LIB.SU: ЭЛЕКТРОННАЯ БИБЛИОТЕКА

В окопах Сталинграда

– Товарищ лейтенант, а правда, что у Гитлера одного глаза нет? – спрашивает Седых и смотрит на меня своими ясными, детскими глазами.

– Не знаю, Седых, думаю, что оба глаза есть.

– А Филатов, пулеметчик, говорил, что у него одного глаза нет. И что он даже детей не может иметь…

Я улыбаюсь. Чувствуется, что Седых очень хочется, чтоб действительно было так. Лазаренко снисходительно подмигивает одним глазом.

– Його газами ще в ту вiйну отруïли. I взагалi, вiн не нiмець, вiн австрiяк, i фамiлiя в нього не Гiтлер, а складна якась – на букву «ш». Правильно, товарищ лейтенант?

– Правильно. Шикльгрубер – его фамилия, он тиролец…

– Тиролец… – задумчиво повторяет Седых, натягивая на себя гимнастерку. – А его немцы любят?

Я рассказываю, как и почему Гитлер пришел к власти. Седых слушает внимательно, чуть приоткрыв рот, не мигая. Лазаренко – с видом человека, который давно все это знает. Валега курит.

– А правда, что Гитлер только ефрейтор? Нам политрук говорил.

– Правда.

– Как же это так?.. Самый главный – и ефрейтор.

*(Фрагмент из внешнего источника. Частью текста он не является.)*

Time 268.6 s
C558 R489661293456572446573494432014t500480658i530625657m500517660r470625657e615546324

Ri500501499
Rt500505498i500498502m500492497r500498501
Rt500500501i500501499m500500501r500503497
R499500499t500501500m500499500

Он смущается и принимается за мозоль.

Мне нравится, как он смущается.

– Ты давно уже воюешь, Седых?

– Давно‑о… С сорок первого… с сентября…

– А сколько же тебе лет?

Он задумывается и морщит лоб:

– Мне? Девятнадцать, что ли. С двадцать третьего года я.

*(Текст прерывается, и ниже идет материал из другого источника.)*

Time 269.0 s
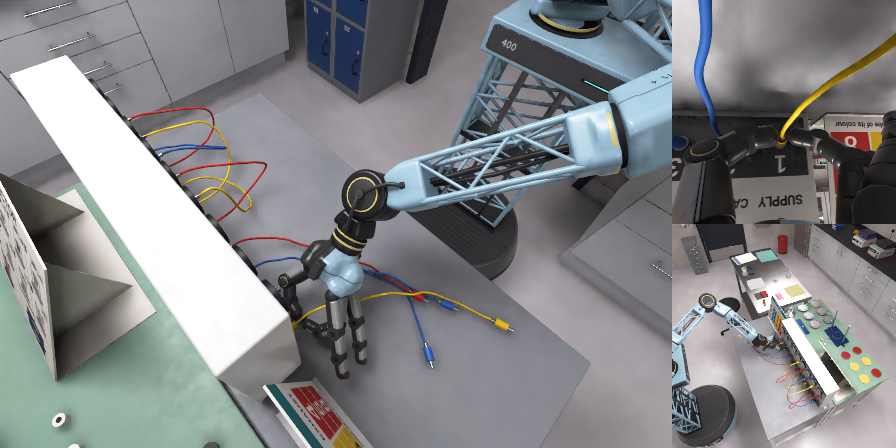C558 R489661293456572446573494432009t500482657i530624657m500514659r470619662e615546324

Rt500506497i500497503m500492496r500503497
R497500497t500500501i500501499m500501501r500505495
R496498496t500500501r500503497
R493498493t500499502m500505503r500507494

Оказывается, он еще под Смоленском был ранен, в лопатку осколком. Три месяца пролежал, потом направили на Юго‑Западный. Звание сержанта он уже здесь получил, в нашем полку.

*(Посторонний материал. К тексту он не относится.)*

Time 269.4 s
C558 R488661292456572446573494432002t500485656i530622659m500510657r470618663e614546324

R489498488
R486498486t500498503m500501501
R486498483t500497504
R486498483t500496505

– Ну и что же, нравится тебе воевать?

Он смущенно улыбается, пожимает плечами:

– Пока ничего… Драпать вот только неинтересно.

Даже Валега и тот улыбается.

– А домой не хочешь? Не соскучился?

– Чего? Хочу… Только не сейчас.

– А когда ж?

– А чего ж так приезжать? Надо уже с кубарем, как вы.

Валега вдруг приподымается и смотрит в окно:

– Что такое?

– Фрицы, по‑моему… Во‑он, за бугорком…

Левее нас, в обход, движутся немцы. Перебежками, по одному. Игорь наклоняется к пулемету. Короткая очередь. Спина и локти у него трясутся. Немцы скрываются.

– Сейчас из минометов начнет шпарить, – вполголоса говорит Лазаренко и отползает к своему пулемету.

Минуты через две начинается обстрел. Мины ложатся вокруг сарая, внутрь не попадают. Немцы опять пытаются перебежать. Видно, как они выскакивают, пробегают несколько шагов и ложатся, потом бегут обратно. Пулемет подымает только небольшую полоску пыли, и дальше этой полоски немцы не идут. Так повторяется три или четыре раза.

Лента приходит к концу. Мы выпускаем последние патроны и поочередно вылезаем в заднее окно – Седых, Игорь, Валега, потом я, за мной Лазаренко.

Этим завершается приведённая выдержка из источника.